As the fat solidifies, gently mix the ingredients (the might mealworms float, the pumpkin seeds tend to sink). The fat will gradually become opaque, and your mixing will be more effective. Again, you can use just about any dry ingredient to hand that’s suitable to feed chickens.
When reasonably mixed, place in the fridge for ten minutes…
Remove from the fridge, and optionally gently pat down more seeds of whatever nature into the top of the cake – I simply felt like my birds needed more protein than the cake already had. Return to fridge until needed. Otherwise, just leave it in the fridge if everything seems appropriately mixed.
When feeding, assume approximately a teaspoon per bird.
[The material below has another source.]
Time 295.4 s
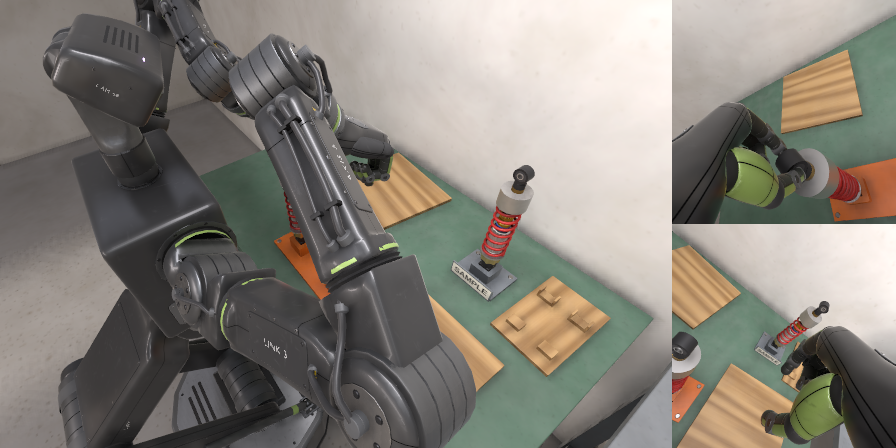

If you have just a few chickens, one small bowl will do, but if you have more (I have 12), plan on 3 or four feeding stations so they don’t have the Hog Chicken take it all. Or hang that thing as described the making of, a few paragraphs up.
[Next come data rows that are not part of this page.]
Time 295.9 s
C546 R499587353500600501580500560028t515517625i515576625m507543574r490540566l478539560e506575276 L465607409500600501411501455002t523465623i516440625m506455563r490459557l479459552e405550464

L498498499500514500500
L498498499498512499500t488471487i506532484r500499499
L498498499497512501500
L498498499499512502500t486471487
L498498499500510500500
(10 chickens: 10 teaspoons, 50 mL, or 0.2 cups.)
Do NOT feed this daily! These are nutritious treats but a little will go a long way. Once a week is fine. Store in fridge; this will last a month or two.
For wild birds, you could set out bird feeders, they’ll self-indulge and move from yard to yard. Don’t set up feeders until after the bears hibernate (if you live in bear country, as I do). The chicken set up I have placed in their enclosed run, although the back fat I am using will be a bit too liquid-ish or soft for hanging up in the heat of summer. (In such a case, in warmer weather, I plan to set out small bowls for them to eat from.)
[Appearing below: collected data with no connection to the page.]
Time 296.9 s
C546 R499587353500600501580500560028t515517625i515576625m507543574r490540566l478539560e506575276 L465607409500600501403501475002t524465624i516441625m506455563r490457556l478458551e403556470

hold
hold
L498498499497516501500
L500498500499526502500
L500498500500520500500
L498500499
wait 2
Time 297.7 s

In order to use the commercial form: I remove a bowl where the lard and all has set up, then lightly warmed the bowl (heat up a pan of water to a low simmer, making sure that the water doesn’t flood the contents of the bowl when you set the bowl IN that water. Remove from cooktop, and wait until everything barely mushes up, then re-form in the plastic that the commercial food came from.
Freeze. Once frozen, the treat should come out of the plastic form easily, using a table knife, and you can re-use the form for the net round of treats.
I did some research, lamb fat will melt at a higher temperature than pork lard. I’ve just rendered lamb fat from a local farm, and since winter is nearly here, I am going to freeze and reserve most of this for early spring when (presumably) temperatures will be warmer outdoors in the chicken run. While future feedings of my wild birds (ahem, squirrels) will be using my homemade material), most will be reserved for my poultry.
Hope this helps!
And meanwhile, take a gander (ahem) over to Fiesta Friday, where this week’s co-hosts are: Alex @ Turks Who Eat and Zeba @ Food For The Soul. Loads of fun and all, but alas probably most with food for the humans in your life.
Or, explore a variety of homesteading ideas over at the Homestead Blog Hop.
Great idea. I buy the commercial ones but will try making my own again using your suggestions. I did make them several years ago but used commercial lard and they melted, we have mild winters here.
I do find the lamb lard to be harder, melts at a higher temp than the pork lard. But home-rendered pork lard should do well in winter, depending where winter is for you. I will have to check beef tallow and chicken fat; I don’t think any of these things will be hardy in summer. But, they won’t need it in summer. Wild or home-grown birds…
That is a great idea! I used to make these for birds but for some reason never thought about using them for Chickens.
What I’ve done in the past is to scoop the cooling fat and seed into a cardboard half-gallon milk container; slicing it with the right kind of knife yields blocks small enough for the cages. Alas, those containers are harder to find these days.
That would work! I don’t tend to buy milk much unless I have a specific recipe for it… (I don’t like drinking it straight up, and no longer use it in coffee) but something to keep in mind! I remember back in CT there was a local brand I’d see that still sold in cartons. I’ll look for it.